Furthermore, Colly supports distributed scraping out-of-the-box through a Redis-based task queue and can be integrated with Google App Engine. This makes it a viable choice for large-scale web scraping projects.

In a previous post we have shown how to scrape books.toscrape.com with Scrapy framework. We will develop a similar scraper with Colly. The following assumes that you have a working and up-to-date Go development environment.

In a new project directory we run go mod init and go get github.com/gocolly/colly. Then we create main.go file with Colly being imported as dependency:

package main

import (
	"fmt"

	"github.com/gocolly/colly"
)

func main() {
}

Let’s get some crawling going. A central Colly object that we have to interact with is called collector. It is similar to Scrapy spider. Therefore the first thing we do in our main() function is instantiating it:

        c := colly.NewCollector(colly.AllowedDomains("books.toscrape.com"))

Now we have to register some callbacks that Colly will call during scraping. By providing code that will react to various things that happen during scraping/crawling we will implement our scraper in event-driven way. Events we can hook into include request being sent, HTTP error being detected, response headers being received, entire HTTP response being received, elements matching CSS selector being detected on HTML document and elements matching XPath query being detected on HTML/XML document.

Let us start simple by printing an URL of each HTTP request just before it is sent to the server:

	c.OnRequest(func(r *colly.Request) {
		fmt.Printf("Visiting %s...\n", r.URL.String())
	})

Also, let us have a similar callback to all HTTP requests that we receive:

	c.OnResponse(func(r *colly.Response) {
		fmt.Printf("Visited %s\n", r.Request.URL)
	})

These are good for debuggability, but implement no real functionality. Let us register a callback for CSS selector that matches category links on right-hand pane and Next page button on the bottom. Callback functions will merely extract the URL and generate a follow up request. We don’t need to worry about URLs possibly being relative to the current page - Colly will fix them for us.

	c.OnHTML("div.side_categories * > a", func(e *colly.HTMLElement) {
		e.Request.Visit(e.Attr("href"))
	})

	c.OnHTML("li.next > a", func(e *colly.HTMLElement) {
		e.Request.Visit(e.Attr("href"))
	})

This crawls the category lists, but we also need to go into product pages. Thus we register one more callback based on XPath query that will match a product link on category pages:

	c.OnXML("//article[@class=\"product_pod\"]/h3/a", func(e *colly.XMLElement) {
		e.Request.Visit(e.Attr("href"))
	})

To activate Colly for crawling, we call Visit() method on collector after we have finished setting everything up:

        c.Visit("https://books.toscrape.com")
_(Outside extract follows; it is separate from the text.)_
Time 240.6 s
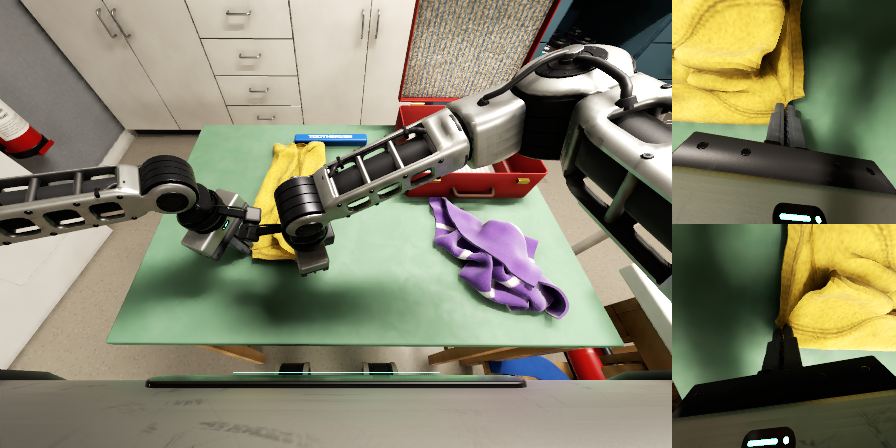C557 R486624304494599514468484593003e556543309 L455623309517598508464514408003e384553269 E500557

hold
The main.go file at this point looks as follows:

package main

import (
	"fmt"

	"github.com/gocolly/colly"
)

func main() {
	c := colly.NewCollector(colly.AllowedDomains("books.toscrape.com"))
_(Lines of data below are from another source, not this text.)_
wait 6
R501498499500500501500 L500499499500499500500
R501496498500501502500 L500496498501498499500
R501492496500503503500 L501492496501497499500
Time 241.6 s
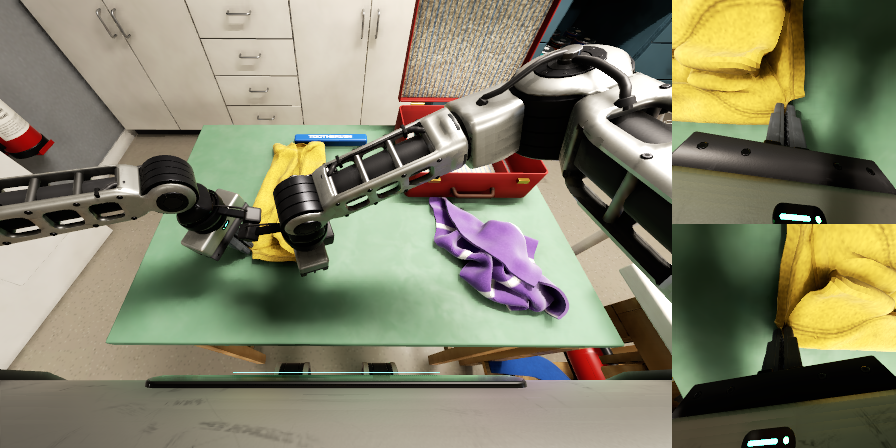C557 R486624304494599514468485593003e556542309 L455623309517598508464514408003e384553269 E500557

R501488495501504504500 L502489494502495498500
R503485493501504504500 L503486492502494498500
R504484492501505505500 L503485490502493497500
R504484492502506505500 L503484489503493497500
	c.OnRequest(func(r *colly.Request) {
		fmt.Printf("Visiting %s...\n", r.URL.String())
	})

	c.OnHTML("div.side_categories * > a", func(e *colly.HTMLElement) {
		e.Request.Visit(e.Attr("href"))
	})

	c.OnHTML("li.next > a", func(e *colly.HTMLElement) {
		e.Request.Visit(e.Attr("href"))
	})

	c.OnXML("//article[@class=\"product_pod\"]/h3/a", func(e *colly.XMLElement) {
		e.Request.Visit(e.Attr("href"))
	})

	c.OnResponse(func(r *colly.Response) {
		fmt.Printf("Visited %s\n", r.Request.URL)
	})

	c.Visit("https://books.toscrape.com")
}

When we compile and run it we notice that crawling is performed without concurrency - just a single page at a time. That’s because we did not enable asynchronous mode. We fix it by updating a call to NewCollector with one more argument:

        c := colly.NewCollector(colly.AllowedDomains("books.toscrape.com"), colly.Async(true))

We also need to call Wait() method on collector at the end. Otherwise, the code will quit immediately without scraping anything.

Let us define a Go struct for the book data - this will be an equivalent for Scrapy item class:

type Book struct {
	Title        string
	Description  string
	UPC          string
	PriceExclTax float64
	PriceInclTax float64
	Availability string
	NReviews     int
}

Inspection of HTML code of web pages reveal that product pages always have the following element in them:

<article class="product_page"><!-- Start of product page -->

Category pages do not have this element. Furthemore, this <article> thing has all the elements with data we want to extract as children. Therefore, it is desirable to make a callback with XPath query for this element and provide a callback function that will extract all the data into fields of Go struct we just defined:

	c.OnXML("//article[.//div[@id=\"product_description\"]]", func(e *colly.XMLElement) {
		title := e.ChildText(".//h1")
		description := e.ChildText("./p")
		upc := e.ChildText(".//tr[./th[contains(text(), \"UPC\")]]/td")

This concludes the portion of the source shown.